Il re-re-pleut.

Ras-le-bol des allers-retours en poussettes, à tenir d’une main le parapluie et de l’autre à manœuvrer entre les nids de poules de la chaussée.

Quelle tristesse que ce temps !

Demain, Y. s’en va de nouveau.

Je regarde avec effroi la semaine qui m’attend.

Les journées sont horriblement trop courtes. Pour travailler, pour penser à moi, pour m’occuper de la maison, de la petite, de notre couple.

J’aimerai trouver du temps pour moi.

En fait, j’aimerai être comme ces filles-là, celles qui savent bien jongler, et qui arrivent encore à prendre soin d’elles. Celles qui se lèvent tôt, avant la maisonnée, pour coudre, pour créer, pour écrire, pour faire des projets.

Chaque matin, depuis janvier, j’ai du mal à me lever.

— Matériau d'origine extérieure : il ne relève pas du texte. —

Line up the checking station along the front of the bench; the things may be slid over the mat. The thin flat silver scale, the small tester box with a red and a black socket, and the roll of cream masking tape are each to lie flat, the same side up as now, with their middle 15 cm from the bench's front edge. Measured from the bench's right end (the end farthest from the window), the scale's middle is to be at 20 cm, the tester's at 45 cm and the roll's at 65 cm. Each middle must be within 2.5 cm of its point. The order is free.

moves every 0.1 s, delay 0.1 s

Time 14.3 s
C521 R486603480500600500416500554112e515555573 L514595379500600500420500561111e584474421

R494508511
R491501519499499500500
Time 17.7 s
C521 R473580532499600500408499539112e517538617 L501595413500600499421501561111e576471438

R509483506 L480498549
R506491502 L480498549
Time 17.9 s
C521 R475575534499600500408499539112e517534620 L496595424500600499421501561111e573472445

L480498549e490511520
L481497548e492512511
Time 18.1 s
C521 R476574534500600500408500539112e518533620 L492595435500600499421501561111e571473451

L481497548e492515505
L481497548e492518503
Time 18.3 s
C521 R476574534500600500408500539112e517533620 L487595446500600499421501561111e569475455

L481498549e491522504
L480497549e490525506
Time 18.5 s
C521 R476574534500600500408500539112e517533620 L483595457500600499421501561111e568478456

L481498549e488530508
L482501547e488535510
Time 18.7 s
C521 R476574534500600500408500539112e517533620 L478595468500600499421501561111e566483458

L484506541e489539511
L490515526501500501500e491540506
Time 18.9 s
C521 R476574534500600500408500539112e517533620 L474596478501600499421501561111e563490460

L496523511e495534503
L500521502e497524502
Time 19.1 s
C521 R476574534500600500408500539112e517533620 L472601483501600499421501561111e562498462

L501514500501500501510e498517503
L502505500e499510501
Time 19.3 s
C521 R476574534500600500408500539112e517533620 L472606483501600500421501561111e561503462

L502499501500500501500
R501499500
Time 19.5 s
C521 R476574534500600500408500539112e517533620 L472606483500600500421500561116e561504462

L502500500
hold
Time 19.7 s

Je suis fatiguée, très fatiguée. A 8h, 8h30, j’essaye de me sortir du lit, péniblement.

Je ne marche plus depuis quelques semaines. Voici deux mois que je n’ai pas remis les pieds au yoga. Et je n’écris plus le matin, ou si peu.

Je me suis inscrite à la Parisienne, mais je ne suis jamais allée courir. Jamais. Autant dire que je risque de ne pas participer à l’événement à ce rythme-là.

Je crois que j’ai perdu la gouache. L’envie. J’ai ma petite idée sur ma perte de motivation. C’est, bien sûr, lié à l’arrivée de P.

Moi qui ai tant besoin de reconnaissance, je suis frustrée. L’impression que mon travail ne sert à rien, s’il n’est pas reconnu. Bien sûr, il faudrait que j’apprenne le détachement, il faudrait que je mûrisse, que je sois moins dépendante du regard de l’autre, mais comment faire ? Ce n’est pas en connaissant ses failles qu’on arrive à se défaire de ses travers.

Hier, avec Y. nous avons regardé le documentaire sur Robert Crumb de Terry Zwigoff. J’étais bluffée. Après avoir lu : « Parlez-moi d’amour », du couple terrible Aline et Robert, j’ai été fascinée par le documentaire, si bien représentatif de l’œuvre de Crumb et de ses failles. Les trois frères se livrent là-dedans comme jamais je n’ai lu/vu des gens se livrer. Et le documentariste a un vrai amour de la BD, il filme les vignettes avec beaucoup d’émotion, de respect et même d’admiration.

Ce soir, il pleut des cordes. Je dois prendre le métro. Puis courir attraper un bus. Puis courir à pieds, passer sous le périphérique…

A midi, j'ai mangé avec mon amoureux.

Avec Y. nous avons égrené le champ de nos possibles : prendre 6 mois de congés et partir à New York ou carrément s’installer en poste à Berlin/Moscou/Washington un an ou deux. Je suis de plus en plus séduite, m’imagine bilingue (la blague !) et me prend à rêver.

Un an ou deux.

Faire autre chose, voir d’autres gens, vivre ailleurs.

Faire des projets.

Cela m’aide un peu, à tenir, à réfléchir.

Et dehors…Il pleut.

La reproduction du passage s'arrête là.